Pierre Chapuis s'est engagé dans la démarche “Bœuf de Haute-Loire“ depuis son lancement en 2016 et ce sans aucune hésitation. "Le cahier des charges collait parfaitement à mes méthodes de travail. Je n'ai rien changé à ma façon de travailler ni à mes débouchés, tout en bénéficiant de la plus-value attachée à la marque !". Ses animaux sont nourris à l'aide de céréales mélangées (8kg par jour de blé et orge) produites sur l'exploitation auxquelles il ajoute un aliment acheté pour équilibrer la ration ; du foin grossier est donné à volonté pour faciliter la rumination. Notons que l'exploitation est autonome en fourrage (enrubannage et foin). Les parcellaires éloignées de l'exploitation sont certes un inconvénient, mais cela apporte une sécurité relative en terme de récolte de fourrage en particulier les années sèches.

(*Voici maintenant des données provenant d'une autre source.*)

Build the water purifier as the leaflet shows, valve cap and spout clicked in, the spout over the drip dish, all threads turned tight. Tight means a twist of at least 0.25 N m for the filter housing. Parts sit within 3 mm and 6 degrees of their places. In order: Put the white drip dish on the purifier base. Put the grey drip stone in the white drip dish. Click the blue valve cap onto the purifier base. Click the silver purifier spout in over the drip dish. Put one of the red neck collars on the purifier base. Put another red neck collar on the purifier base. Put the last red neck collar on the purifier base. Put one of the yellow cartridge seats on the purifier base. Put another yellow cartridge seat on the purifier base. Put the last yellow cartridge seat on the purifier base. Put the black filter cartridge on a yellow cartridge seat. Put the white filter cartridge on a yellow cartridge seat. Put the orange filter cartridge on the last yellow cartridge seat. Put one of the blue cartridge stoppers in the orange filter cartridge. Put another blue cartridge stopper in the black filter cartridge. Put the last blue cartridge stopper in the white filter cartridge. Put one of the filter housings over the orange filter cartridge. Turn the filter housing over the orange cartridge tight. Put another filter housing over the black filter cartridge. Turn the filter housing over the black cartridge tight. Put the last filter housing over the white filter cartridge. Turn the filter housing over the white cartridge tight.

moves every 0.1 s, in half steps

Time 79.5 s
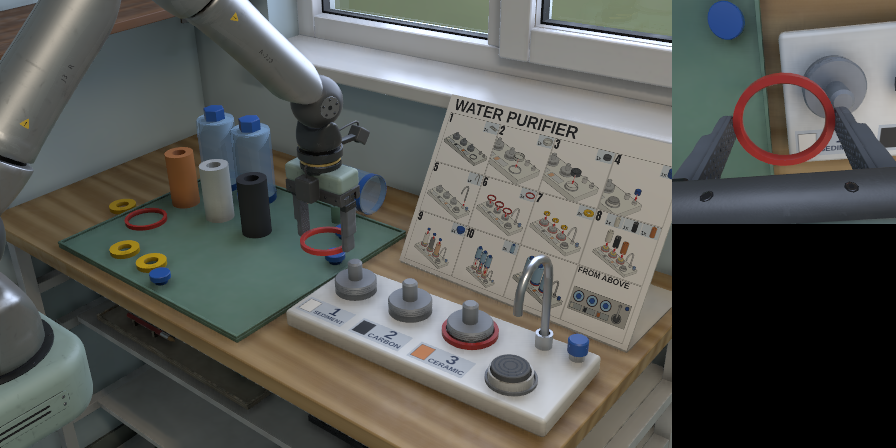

Une filière qui rémunère ses éleveurs

Pierre Chapuis est pleinement satisfait du retour de la filière Bœuf de Haute-Loire en terme de rémunération. "En moyenne, les génisses sous marque sont payées entre 0,80 et 0,90 centimes d'euros/kg de plus que les génisses classiques. On peut donc compter sur une valorisation supplémentaire moyenne de 250 € par bovin. Et cette valorisation est systématique ! On peut dire que la filière rémunère ses éleveurs. Je suis également content que les grandes surfaces comme Super U jouent le jeu, travaillent en confiance avec les éleveurs et contribuent ainsi à dynamiser l'agriculture de proximité".
Cette valorisation est d'autant plus appréciée en cette période compliquée pour la viande. "Depuis le début de l'année, je perds entre 150 et 180€ par broutard dû à un engorgement du marché européen. Quant aux vaches de réforme, leurs cours sont stables voire en légère baisse. À l'heure où le prix des produits agricoles a tendance à stagner même baisser et que le changement climatique impose plus fréquemment des épisodes de sécheresse, ça fait du bien de pouvoir compter sur la valorisation sous marque !" lance l'éleveur qui ajoute : "Avec une filière comme le “Bœuf de Haute-Loire“, c'est encourageant de finir ses génisses". Quant au retour des consommateurs sur la qualité de sa viande, il ne l'a pas directement mais "puisque Super U est toujours acheteur de ma viande, c'est signe qu'elle est appréciée !".
 

La filière “Bœuf de Haute-Loire“ en 2020

Lancé en 2016, le “Bœuf de Haute-Loire“ est une marque locale interprofessionnelle pour les bovins de races à viande, élevés et abattus en Haute-Loire. Au 1er janvier 2019, le cahier des charges a évolué. à partir de cette date, seuls les bovins nés en Haute-Loire sont admis.
Peuvent être vendus sous marque :
- les génisses de plus de 18 mois et les vaches de moins de 5 ans.
- des animaux de races à viande et de croisements entre elles.
- au moins 4 mois de présence dans l’élevage avant abattage
 - conformation : E, U , R+ ou R =
finition suffisante (gras : 2, 3 ou 4)
La marque réunit plusieurs collèges : collège des producteurs (80 élevages adhérents), collège des commerçants de bestiaux et organisations de producteurs (2 OP et 3 négociants privés), collège des abattoirs et grossistes (3 abattoirs du département et 3 grossistes), collège des distributeurs : (4 bouchers artisans et 8 GMS).